Even more interestingly, the majority of startups grow primarily through just one of these engines. For example, nearly 100% of Tinder’s growth came through word of mouth (WOM), Calm’s through paid growth, and Thumbtack’s through SEO. This is true for nearly every startup out there, especially at first.
A common pitfall of early-stage startups is trying to invest in too many engines at once and not nail any. At scale, in order to win a market, you have to become world-class at your primary growth engine. To quote Dan Hockenmaier and myself from a post on this topic:
“Once you get to even moderate scale, each of these engines becomes highly competitive.
In the case of paid marketing and SEO, you are competing for a customer’s attention. Paid marketing becomes a business-model competition (who can turn this customer attention into enough value that they can bid more than anyone else for that attention), and SEO becomes a ranking-algorithm competition (who can capitalize on their content in such a way that ‘deciders’ like Google want to continue to send traffic their way).”
Over time, most companies layer on an additional engine (usually paid growth, sometimes SEO) in order to continue to grow while their initial growth engine plateaus (learn about S-curves and adding layers to your cake). But timing those investments correctly is critical, and that initial engine normally continues to drive the majority of your growth.

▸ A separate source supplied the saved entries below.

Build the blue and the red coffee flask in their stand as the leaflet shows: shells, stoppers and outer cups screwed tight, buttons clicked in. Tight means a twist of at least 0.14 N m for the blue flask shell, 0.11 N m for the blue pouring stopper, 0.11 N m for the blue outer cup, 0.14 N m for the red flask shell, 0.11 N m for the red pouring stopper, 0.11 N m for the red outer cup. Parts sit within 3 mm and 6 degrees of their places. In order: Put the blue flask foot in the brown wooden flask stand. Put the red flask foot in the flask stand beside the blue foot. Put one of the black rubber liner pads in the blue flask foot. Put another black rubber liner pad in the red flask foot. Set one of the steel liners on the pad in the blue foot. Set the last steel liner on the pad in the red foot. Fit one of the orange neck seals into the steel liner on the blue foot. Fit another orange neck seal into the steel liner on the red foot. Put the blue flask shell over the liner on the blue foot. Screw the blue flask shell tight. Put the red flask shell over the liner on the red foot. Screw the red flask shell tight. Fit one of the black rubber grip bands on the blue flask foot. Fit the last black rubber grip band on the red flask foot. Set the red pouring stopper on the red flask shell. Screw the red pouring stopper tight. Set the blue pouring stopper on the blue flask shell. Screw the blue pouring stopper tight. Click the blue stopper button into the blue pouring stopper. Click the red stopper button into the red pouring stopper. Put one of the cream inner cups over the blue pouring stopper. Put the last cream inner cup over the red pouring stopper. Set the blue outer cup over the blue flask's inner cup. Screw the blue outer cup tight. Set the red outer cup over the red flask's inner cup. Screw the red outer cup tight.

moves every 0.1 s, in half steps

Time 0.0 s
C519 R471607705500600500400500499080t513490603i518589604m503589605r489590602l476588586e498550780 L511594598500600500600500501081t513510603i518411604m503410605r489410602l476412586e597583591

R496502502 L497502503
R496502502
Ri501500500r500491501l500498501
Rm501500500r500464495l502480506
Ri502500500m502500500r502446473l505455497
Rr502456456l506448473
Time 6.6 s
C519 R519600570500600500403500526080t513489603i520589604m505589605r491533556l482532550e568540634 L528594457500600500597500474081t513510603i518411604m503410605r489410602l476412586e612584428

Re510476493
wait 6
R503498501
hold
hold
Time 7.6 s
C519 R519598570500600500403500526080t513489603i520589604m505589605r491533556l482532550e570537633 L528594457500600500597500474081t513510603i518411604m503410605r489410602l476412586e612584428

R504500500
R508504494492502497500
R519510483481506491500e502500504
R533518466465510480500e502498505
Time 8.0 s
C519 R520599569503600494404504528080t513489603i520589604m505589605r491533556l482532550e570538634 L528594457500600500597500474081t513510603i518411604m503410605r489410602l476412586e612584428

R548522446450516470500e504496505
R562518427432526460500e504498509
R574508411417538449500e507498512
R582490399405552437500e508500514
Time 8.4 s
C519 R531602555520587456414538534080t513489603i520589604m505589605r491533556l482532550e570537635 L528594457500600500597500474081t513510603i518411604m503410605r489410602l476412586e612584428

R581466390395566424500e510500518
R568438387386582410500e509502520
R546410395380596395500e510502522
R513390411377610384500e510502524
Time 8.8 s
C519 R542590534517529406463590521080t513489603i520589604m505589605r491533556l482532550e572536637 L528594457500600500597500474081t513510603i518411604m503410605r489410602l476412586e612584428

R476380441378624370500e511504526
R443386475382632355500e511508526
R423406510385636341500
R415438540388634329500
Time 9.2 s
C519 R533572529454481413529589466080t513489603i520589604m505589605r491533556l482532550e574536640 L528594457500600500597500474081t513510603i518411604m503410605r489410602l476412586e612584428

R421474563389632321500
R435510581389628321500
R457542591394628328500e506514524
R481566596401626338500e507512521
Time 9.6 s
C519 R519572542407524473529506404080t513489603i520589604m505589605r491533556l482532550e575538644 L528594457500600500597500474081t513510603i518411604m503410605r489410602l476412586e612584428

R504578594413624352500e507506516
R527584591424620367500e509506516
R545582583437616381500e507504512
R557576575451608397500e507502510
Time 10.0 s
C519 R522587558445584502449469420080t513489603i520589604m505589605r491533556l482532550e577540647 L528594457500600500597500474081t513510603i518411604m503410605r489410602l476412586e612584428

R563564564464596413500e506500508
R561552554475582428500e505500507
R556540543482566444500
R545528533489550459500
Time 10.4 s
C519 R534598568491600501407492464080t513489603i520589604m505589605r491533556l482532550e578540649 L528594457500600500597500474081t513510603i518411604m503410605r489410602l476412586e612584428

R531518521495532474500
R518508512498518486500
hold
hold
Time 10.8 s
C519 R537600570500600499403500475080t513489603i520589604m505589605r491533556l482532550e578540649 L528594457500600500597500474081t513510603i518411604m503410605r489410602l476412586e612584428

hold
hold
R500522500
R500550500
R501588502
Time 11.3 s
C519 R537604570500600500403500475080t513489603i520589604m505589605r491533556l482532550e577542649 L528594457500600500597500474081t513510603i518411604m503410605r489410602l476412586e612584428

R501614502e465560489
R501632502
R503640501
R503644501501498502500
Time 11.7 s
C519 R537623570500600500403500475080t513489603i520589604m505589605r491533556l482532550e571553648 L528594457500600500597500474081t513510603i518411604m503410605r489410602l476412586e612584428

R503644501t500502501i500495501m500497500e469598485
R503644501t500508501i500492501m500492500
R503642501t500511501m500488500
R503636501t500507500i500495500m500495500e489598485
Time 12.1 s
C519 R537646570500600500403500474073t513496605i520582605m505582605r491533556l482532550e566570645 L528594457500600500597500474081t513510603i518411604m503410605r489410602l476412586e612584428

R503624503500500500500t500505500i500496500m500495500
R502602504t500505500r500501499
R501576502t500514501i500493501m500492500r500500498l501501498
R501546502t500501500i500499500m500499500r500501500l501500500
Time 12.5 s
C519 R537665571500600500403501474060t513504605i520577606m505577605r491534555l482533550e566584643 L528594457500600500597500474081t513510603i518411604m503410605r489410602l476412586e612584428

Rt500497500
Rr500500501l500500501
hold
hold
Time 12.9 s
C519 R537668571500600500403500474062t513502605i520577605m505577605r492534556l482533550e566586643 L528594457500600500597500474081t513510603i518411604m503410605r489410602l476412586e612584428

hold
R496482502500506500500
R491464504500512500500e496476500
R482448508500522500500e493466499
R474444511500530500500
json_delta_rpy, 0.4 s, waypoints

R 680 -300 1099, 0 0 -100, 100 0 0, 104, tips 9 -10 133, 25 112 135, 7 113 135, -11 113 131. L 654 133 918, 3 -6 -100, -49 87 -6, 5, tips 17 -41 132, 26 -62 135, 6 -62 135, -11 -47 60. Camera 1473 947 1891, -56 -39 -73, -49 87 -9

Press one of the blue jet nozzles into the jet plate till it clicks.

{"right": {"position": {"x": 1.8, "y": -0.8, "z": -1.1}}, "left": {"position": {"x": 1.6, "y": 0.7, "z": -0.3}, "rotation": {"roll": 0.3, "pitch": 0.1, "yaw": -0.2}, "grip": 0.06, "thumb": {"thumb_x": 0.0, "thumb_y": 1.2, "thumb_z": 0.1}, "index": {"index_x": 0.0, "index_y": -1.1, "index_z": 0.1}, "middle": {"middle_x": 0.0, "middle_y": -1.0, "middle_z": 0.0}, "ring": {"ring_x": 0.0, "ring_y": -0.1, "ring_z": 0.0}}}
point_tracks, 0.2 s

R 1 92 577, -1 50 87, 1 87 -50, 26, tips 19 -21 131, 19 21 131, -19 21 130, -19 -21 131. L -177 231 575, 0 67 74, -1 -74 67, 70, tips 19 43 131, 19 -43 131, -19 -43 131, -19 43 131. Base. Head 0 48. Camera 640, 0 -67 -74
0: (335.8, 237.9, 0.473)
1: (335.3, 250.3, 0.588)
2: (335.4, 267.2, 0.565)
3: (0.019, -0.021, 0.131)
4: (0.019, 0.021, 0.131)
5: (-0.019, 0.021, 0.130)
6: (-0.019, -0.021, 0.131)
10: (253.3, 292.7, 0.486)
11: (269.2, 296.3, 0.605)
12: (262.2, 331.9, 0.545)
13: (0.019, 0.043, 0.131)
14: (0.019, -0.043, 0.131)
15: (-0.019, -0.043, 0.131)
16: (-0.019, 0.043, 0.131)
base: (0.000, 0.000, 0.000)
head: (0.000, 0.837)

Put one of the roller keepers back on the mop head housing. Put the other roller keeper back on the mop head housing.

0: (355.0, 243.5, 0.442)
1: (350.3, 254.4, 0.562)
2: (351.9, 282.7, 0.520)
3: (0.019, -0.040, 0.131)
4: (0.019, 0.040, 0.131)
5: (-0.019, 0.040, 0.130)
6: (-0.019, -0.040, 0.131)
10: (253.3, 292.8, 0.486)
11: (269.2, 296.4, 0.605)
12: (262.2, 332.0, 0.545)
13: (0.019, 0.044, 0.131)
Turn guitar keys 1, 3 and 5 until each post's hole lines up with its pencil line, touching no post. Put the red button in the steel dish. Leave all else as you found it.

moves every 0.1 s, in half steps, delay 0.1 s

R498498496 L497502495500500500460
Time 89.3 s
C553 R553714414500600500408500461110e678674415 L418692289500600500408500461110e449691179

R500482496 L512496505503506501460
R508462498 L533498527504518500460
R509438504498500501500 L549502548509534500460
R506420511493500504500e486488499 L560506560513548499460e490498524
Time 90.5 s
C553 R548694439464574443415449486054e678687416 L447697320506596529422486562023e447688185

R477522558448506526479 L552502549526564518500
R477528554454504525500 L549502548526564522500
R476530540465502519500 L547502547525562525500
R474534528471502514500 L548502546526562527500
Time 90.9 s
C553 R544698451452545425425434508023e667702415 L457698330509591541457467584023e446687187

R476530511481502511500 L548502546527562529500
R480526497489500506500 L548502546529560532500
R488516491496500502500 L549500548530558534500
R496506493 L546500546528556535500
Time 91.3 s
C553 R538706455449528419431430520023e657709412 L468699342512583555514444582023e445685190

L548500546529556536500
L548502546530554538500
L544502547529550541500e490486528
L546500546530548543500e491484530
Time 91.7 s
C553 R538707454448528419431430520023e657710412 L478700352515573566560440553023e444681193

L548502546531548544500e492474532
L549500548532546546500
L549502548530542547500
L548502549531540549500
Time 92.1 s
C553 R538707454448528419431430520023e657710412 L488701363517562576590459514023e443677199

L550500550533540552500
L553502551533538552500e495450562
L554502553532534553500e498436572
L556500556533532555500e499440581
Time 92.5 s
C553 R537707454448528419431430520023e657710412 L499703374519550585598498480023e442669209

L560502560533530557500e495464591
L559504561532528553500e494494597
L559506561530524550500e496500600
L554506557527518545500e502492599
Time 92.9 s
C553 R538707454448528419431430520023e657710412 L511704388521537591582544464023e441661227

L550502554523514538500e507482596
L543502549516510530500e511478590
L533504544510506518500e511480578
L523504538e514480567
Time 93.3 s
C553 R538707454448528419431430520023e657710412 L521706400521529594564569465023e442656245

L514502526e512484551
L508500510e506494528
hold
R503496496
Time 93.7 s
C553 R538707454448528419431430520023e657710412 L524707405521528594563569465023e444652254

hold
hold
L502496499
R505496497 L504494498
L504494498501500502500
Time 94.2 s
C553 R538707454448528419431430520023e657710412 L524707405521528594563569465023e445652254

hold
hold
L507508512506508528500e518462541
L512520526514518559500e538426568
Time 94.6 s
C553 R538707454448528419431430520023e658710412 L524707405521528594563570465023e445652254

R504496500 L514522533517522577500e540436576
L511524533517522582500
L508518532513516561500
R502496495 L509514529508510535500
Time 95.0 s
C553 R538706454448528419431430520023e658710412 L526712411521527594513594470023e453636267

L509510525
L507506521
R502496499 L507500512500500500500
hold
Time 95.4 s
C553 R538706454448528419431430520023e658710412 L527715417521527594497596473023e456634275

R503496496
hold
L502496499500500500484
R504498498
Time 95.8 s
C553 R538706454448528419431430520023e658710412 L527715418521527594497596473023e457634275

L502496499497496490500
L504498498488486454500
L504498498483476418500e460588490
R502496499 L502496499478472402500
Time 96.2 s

Note, even though there are a limited set of strategies, there are infinite ways to be creative about how you execute each of them, e.g. Netflix infiltrating DVD forums, Hipcamp setting up tables outside REIs, Airbnb selling cereal.
Your job as a founder looking to grow your product is to (1) creatively execute two to three kickstarting tactics and (2) become world-class at one primary growth engine. That’s essentially your high-level GTM strategy. Here’s a link to the worksheet we’ve been using throughout this series to help you plan your GTM.
GTM motions of today’s biggest consumer apps
To bring it all together, here’s an overview of how today’s biggest consumer businesses kickstart their growth, and their primary growth engine.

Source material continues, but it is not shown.